My mother once told me of the rosebush that bloomed just outside her bedroom window in rural Oklahoma. They were pink, she remembers, her favorite. The scent would waft through her open window and drift softly on the breeze, gaining the attention of her senses as she lay in bed sweating through the hot Oklahoma nights.
Maybe my mother is why I planted all those roses last summer. My flower beds are full of them now. From the easy-to-care-for Knock-out roses so common in Tennessee to David Austin roses, (even a few tea roses saved from the clearance rack at Wal-Mart and Lowes!) my home is surrounded by color and the perfume of their fragile blooms. Some of them are huge, a few are struggling to take hold, but they all smell heavenly. Especially the English Tea Roses.
I noticed it just the other day as I stepped out my front door to the brick porch with the crumbling mortar and loose railing on one side.
(I really need to get that railing fixed.)
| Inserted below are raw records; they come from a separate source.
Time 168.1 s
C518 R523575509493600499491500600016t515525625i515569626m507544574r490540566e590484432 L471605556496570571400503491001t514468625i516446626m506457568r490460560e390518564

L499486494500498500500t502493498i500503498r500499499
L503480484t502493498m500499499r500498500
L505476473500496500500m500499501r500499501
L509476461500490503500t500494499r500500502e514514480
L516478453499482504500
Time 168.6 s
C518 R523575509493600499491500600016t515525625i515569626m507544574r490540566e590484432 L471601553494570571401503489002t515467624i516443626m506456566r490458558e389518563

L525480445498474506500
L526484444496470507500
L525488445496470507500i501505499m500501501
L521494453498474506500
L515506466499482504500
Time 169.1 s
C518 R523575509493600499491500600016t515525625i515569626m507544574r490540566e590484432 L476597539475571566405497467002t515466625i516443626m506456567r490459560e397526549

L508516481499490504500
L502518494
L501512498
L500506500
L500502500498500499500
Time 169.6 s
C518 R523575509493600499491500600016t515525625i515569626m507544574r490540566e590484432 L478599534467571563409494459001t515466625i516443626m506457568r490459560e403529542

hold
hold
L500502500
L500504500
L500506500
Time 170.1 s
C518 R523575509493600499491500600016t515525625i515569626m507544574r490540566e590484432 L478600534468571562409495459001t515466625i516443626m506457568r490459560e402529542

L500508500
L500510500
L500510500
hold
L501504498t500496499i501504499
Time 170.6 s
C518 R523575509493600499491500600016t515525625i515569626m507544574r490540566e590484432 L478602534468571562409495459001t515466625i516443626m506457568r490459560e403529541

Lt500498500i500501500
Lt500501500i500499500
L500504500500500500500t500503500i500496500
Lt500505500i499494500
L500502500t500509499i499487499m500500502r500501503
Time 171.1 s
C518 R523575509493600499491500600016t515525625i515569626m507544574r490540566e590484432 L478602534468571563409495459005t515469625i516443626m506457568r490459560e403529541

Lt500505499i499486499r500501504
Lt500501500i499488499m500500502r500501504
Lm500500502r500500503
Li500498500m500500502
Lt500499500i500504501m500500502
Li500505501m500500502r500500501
It was five thousand degrees outside with 120% humidity (if you live in the South, you know) and I raised my hand to shield my eyes from the brutal brightness of July’s sun. The scent of roses drifted across the hot breeze and immediately I thought about my mother and her childhood home. I envisioned the farm where she grew up, the stories of my grandmother wringing a chicken’s neck before preparing it for dinner and biscuits left neatly on the pan after a tornado whisked the tablecloth from right under them. Stories I relish as I now tell my own version, my own memories, to my grown kids. As I stood on the porch with the broken railing, I imagined my mother as a girl, lying in bed with pajamas sticking to her pale skin. I am sure the crickets were chirping as the moon rose. Maybe Venus was bright alongside the Big Dipper. My mother’s hair was likely a mass of wet curls framing her freckled face, and I wonder if an oldie was playing on her bedside radio.
The things that were once common seem so special now. In an era of scented candles and oil diffusers, of HVAC systems preventing us from sweating on a hot summer night, and of tightly sealed houses we miss the sounds and scents that marked the childhoods of our mothers. As much as I hate sleeping in a hot room and am grateful for air-conditioning, the longing for common things makes me want to cut a few roses and arrange them in that forgotten milk-glass vase beside my kitchen sink. Maybe my dreams will take me back to a simpler time if my sleep is enhanced by the blooming roses dropping their petals on my nightstand. Yes, I think I will do that.
The world is moving too fast. Technology is becoming so smart it is truly scary. I don’t want anything to do with AI or its ilk. I am weary of innovation and the attempts to “crush” the old ways. Give me a dog-eared book. Give me a typewriter, for crying out loud. Give me a table with a French Press in the center surrounded by friends sharing the good and the hard over coffee with too much sugar. Give me peace and quiet and my grown children snuggled up beside me as we read another chapter of that book we all once loved together. Yes, give me the common.
For it is in the common that we rediscover our true selves. It is when the world around us is quiet that we hear the inner dialogue begging to be heard. We look up and finally see the beauty just beyond that six-inch screen. We feel the brush of a rosebud gentle against our nose as we inhale deep into our bellies…and sigh.
And maybe, just maybe, it is in the common that we remember the gentle whisper of the Father over us, the Voice we knew when the world wasn’t so loud, speaking love over us. Yes. Give me the common. Please.
Jeannine, kindred spirits you and I. I agree with everything you have written here. Simple. Quiet. Still. Michael Card has said: No one likes silence because the silence says too much. But in that silence, we hear God in the Whisper. The enemy loves to have noise and the cacophony of sounds around us at all times. We have to intentionally say, NO and travel the ancient paths, where the good way is.